Unicode text stripping problem

I have InDesign documents that have XML tagged text inside of text frames. There is a unicode character that is used to delimit the tags on tagged words/phrases. If I get all the text from a text frame, then this unicode character can come through in the string, and I need to strip it out. Example: “This sentence [has tagged] text.” But the brackets are the invisible unicode character.
In ASOC I have been doing it like this:

set unicodeTagChar to «data utxtFEFFFEFF»
set unicodeTagChar to unicodeTagChar as Unicode text

set finalXMLString to replaceText_oldChr_newChr_(finalXMLString, unicodeTagChar, "")

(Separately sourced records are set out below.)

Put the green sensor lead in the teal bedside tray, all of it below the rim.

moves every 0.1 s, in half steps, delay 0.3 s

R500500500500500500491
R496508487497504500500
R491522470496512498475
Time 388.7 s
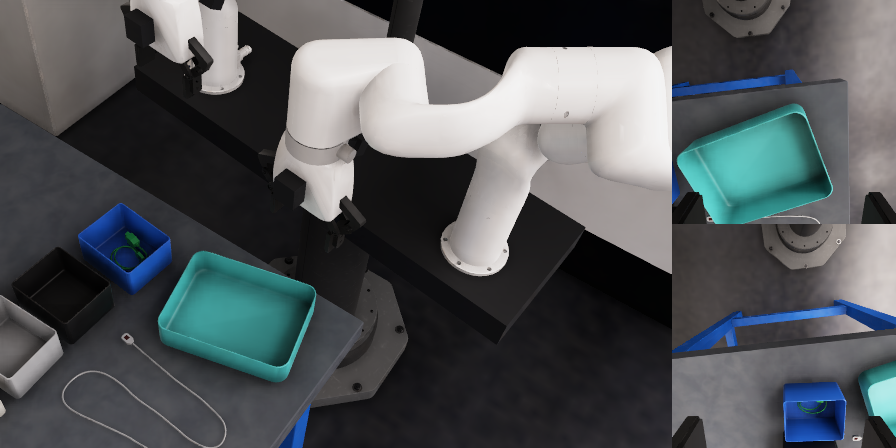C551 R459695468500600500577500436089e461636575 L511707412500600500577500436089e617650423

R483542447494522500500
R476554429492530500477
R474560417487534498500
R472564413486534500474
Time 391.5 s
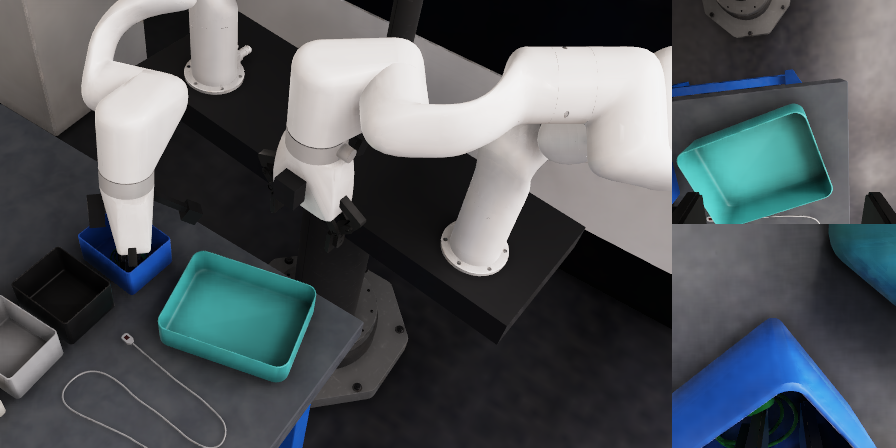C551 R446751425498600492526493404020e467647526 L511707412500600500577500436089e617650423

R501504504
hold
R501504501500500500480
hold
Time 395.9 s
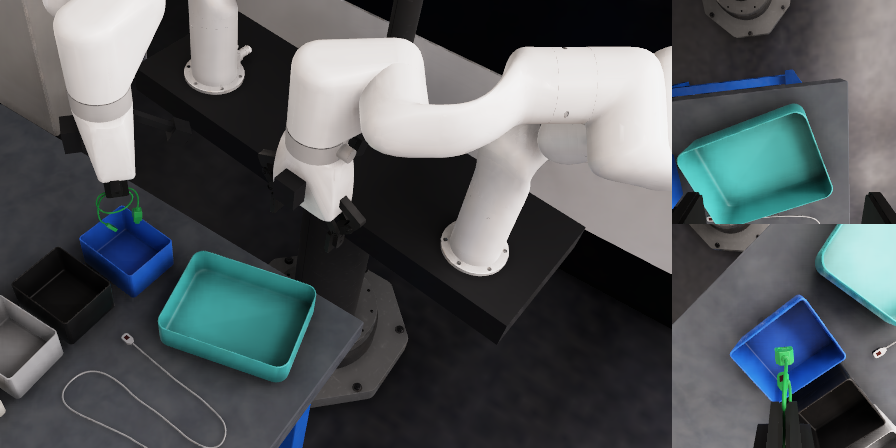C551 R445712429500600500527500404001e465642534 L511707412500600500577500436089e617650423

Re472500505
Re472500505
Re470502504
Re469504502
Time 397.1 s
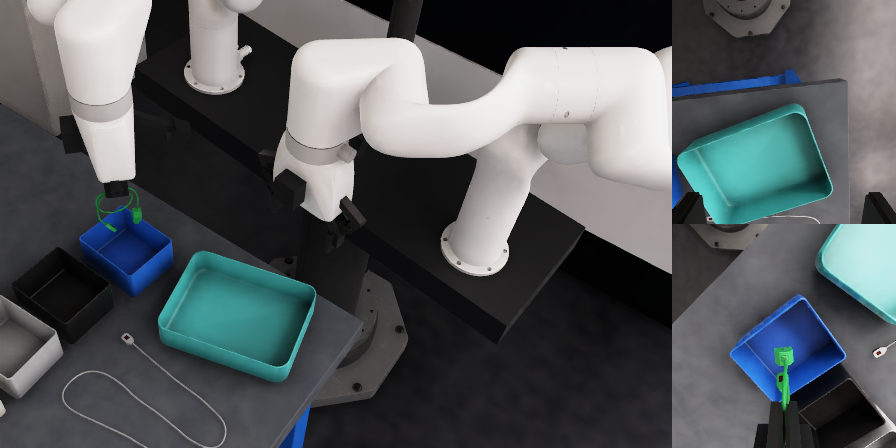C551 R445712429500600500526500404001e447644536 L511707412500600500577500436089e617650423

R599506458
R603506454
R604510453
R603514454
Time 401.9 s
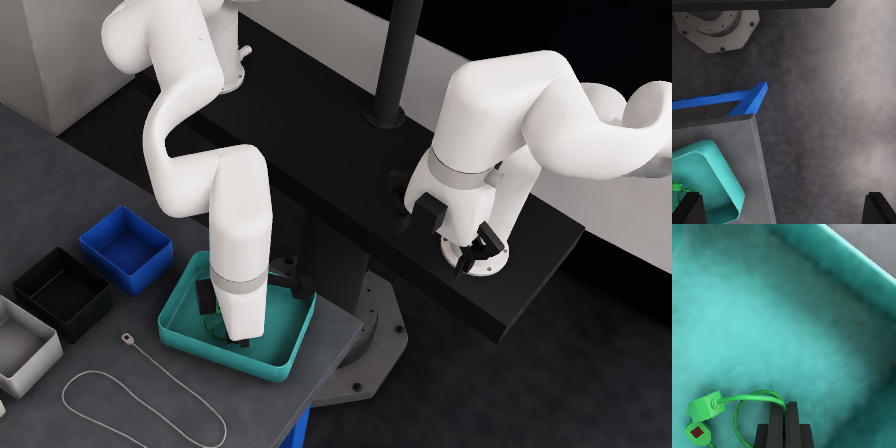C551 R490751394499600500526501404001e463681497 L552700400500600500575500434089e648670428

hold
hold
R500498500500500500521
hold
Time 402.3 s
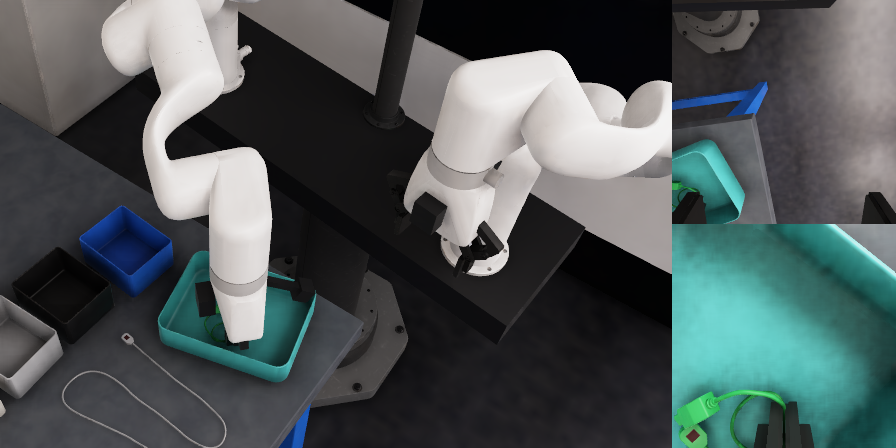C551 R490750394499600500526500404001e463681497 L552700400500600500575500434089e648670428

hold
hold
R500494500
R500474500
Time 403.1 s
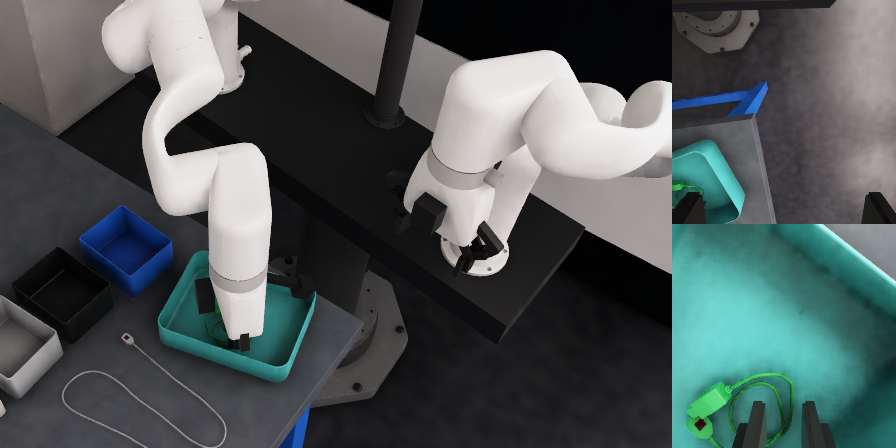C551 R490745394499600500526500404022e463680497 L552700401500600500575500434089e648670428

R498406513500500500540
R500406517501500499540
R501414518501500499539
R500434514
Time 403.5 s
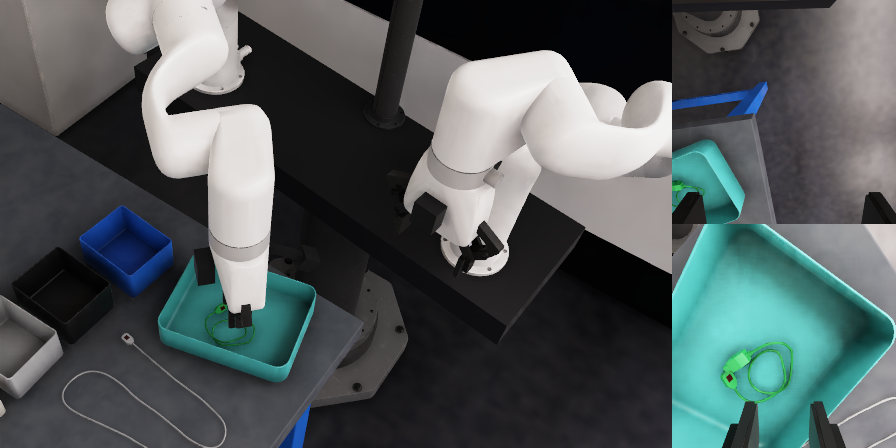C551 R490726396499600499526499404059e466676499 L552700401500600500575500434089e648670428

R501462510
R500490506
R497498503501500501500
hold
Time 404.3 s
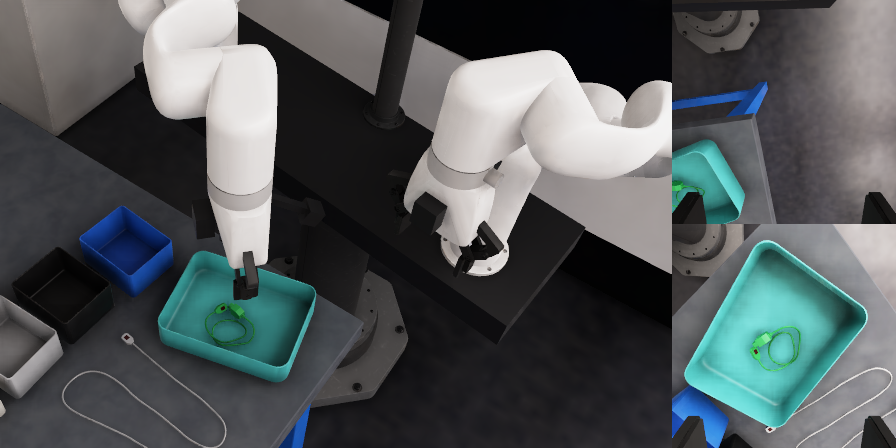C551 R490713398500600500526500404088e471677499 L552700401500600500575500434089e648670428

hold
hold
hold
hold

using this AS code it works:

on replaceText_oldChr_newChr_(theText, theBadChar, theReplaceChar)
		set AppleScript's text item delimiters to theBadChar
		set newText to text items of theText
		set AppleScript's text item delimiters to theReplaceChar
		set newText to newText as string
		set AppleScript's text item delimiters to "" --reset to "normal" TID's
		return newText
end replaceText_oldChr_newChr_

What I really want to do is replace the AS code with an Objective C method. I have a class I’m building to do a lot of “helper functions”. I’ve got this code, which works OK on normal characters:


+(NSString *)replaceText:(NSString *)theText oldChr:(NSString *)theBadChar newChr:(NSString *)theReplaceChar
{
	//replaces unwanted chars with a specific new char
	NSMutableString *mutText = [NSMutableString stringWithString:theText];
	[mutText replaceOccurrencesOfString:theBadChar
							 withString:theReplaceChar 
								options:NSCaseInsensitiveSearch
								  range:NSMakeRange(0, [mutText length])];
	return (NSString *)mutText;
}

but when I call it like this in my script:

set finalXMLString to CocoaHelpers's replaceText_oldChr_newChr_(finalXMLString, unicodeTagChar, "")
tell me to log "STRING= " & (finalXMLString as string)

RESULT: This sentence ?has tagged? text.

Encoding confuses me and I don’t know what to do for the ObjC code (could I use 0xFEFF or U+FEFF or U0999 format? how do I even find the equivalent to «data utxtFEFFFEFF»?). I am also hesitant to just strip out a question mark from the final string, in case my text would contain a real question.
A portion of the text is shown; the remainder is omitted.